License: GNU General Public License

E-Mail: pyclustering@yandex.ru

Gitter: https://gitter.im/pyclustering/pyclustering

PyClustering Wiki: https://github.com/annoviko/pyclustering/wiki

Dependencies

Required packages: scipy, matplotlib, numpy, PIL

Python version: >=3.4 (32, 64-bit)

C++ version: >= 14 (32, 64-bit)

Performance

Each algorithm is implemented using Python and C/C++ language, if your platform is not supported then Python implementation is used, otherwise C/C++. Implementation can be chosen by ccore flag (by default it is always 'True' and it means that C/C++ is used), for example:

xmeans_instance_1 = xmeans(data_points, start_centers, 20, ccore=True);   # As by default - C/C++ is used
xmeans_instance_2 = xmeans(data_points, start_centers, 20, ccore=False);  # Switch off the core - Python is used

ccore option runs ccore shared library (core of the pyclustering library). The core is maintained for Linux 32, 64-bit and Windows 32, 64-bit.

Installation

Installation using pip3 tool:

$ pip3 install pyclustering

Manual installation using GCC:

# get sources of the pyclustering library, for example, from repository
$ mkdir pyclustering
$ cd pyclustering/
$ git clone https://github.com/annoviko/pyclustering.git .

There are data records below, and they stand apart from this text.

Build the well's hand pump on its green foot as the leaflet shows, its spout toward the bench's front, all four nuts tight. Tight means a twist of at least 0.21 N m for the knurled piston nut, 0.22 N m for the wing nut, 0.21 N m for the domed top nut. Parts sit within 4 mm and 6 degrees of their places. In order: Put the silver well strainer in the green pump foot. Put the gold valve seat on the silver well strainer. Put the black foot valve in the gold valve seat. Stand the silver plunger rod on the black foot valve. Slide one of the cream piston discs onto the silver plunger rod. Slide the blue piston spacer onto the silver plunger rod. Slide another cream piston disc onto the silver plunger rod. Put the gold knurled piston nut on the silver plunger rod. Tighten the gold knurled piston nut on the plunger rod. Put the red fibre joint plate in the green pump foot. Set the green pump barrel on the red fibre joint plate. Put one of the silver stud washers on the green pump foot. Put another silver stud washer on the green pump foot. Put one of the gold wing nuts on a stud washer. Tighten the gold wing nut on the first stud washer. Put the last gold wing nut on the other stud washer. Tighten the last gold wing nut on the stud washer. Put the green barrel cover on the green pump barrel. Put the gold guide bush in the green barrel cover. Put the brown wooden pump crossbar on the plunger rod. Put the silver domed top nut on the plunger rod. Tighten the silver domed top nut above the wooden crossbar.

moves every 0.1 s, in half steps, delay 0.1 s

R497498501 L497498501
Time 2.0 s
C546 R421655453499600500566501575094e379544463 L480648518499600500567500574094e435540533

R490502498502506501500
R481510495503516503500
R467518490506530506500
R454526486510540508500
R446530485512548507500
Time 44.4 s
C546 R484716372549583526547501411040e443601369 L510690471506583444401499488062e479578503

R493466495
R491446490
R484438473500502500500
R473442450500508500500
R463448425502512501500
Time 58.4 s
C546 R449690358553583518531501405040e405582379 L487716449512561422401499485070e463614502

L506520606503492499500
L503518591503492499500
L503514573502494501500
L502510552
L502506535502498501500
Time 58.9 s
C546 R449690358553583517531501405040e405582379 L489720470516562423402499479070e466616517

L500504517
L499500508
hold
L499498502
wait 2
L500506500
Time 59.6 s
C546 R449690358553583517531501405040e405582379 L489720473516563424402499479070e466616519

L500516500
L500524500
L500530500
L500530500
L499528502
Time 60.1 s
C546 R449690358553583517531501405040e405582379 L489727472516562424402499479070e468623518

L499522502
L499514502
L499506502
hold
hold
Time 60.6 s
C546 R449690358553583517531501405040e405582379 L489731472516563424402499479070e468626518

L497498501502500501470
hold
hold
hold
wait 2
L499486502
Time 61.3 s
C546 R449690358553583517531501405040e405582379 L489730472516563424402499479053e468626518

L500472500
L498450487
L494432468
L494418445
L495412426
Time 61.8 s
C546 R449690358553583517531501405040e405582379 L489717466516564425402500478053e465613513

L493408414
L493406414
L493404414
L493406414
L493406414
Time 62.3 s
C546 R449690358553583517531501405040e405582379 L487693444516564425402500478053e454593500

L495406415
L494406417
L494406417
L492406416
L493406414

# compile CCORE library (core of the pyclustering library)
# you can specify platform (32-bit: 'ccore_x86', 64-bit: 'ccore_x64')
$ cd pyclustering/ccore
$ make ccore_x64    # compile CCORE for 64-bit
# make ccore_x86    # compile CCORE for 32-bit
# make ccore        # compile CCORE for both platforms if you do not know which is required

# return to parent folder of the pyclustering library
cd ../

# add current folder to python path
PYTHONPATH=`pwd`
export PYTHONPATH=${PYTHONPATH}

Manual installation using Visual Studio:

  1. Clone repository from: https://github.com/annoviko/pyclustering.git
  2. Open folder pyclustering/ccore
  3. Open Visual Studio project ccore.sln
  4. Select solution platform: 'x86' or 'x64'
  5. Build 'ccore' project.
  6. Add pyclustering folder to python path.

Proposals, Questions, Bugs

In case of any questions, proposals or bugs related to the pyclustering please contact to pyclustering@yandex.ru or create an issue here.

PyClustering Status

Branch master 0.8.dev
Build (Linux) Build Status Linux Build Status Linux 0.8
Build (Win) Build Status Win Build Status Win 0.8
Code Coverage Coverage Status Coverage Status 0.8

Brief Overview of the Library Content

Clustering algorithms (module pyclustering.cluster):

  • Agglomerative [Python, C++]
  • BANG [Python]
  • BIRCH [Python]
  • BSAS [Python, C++]
  • CLARANS [Python]
  • CURE [Python, C++]
  • DBSCAN [Python, C++]
  • Elbow [Python, C++]
  • EMA [Python]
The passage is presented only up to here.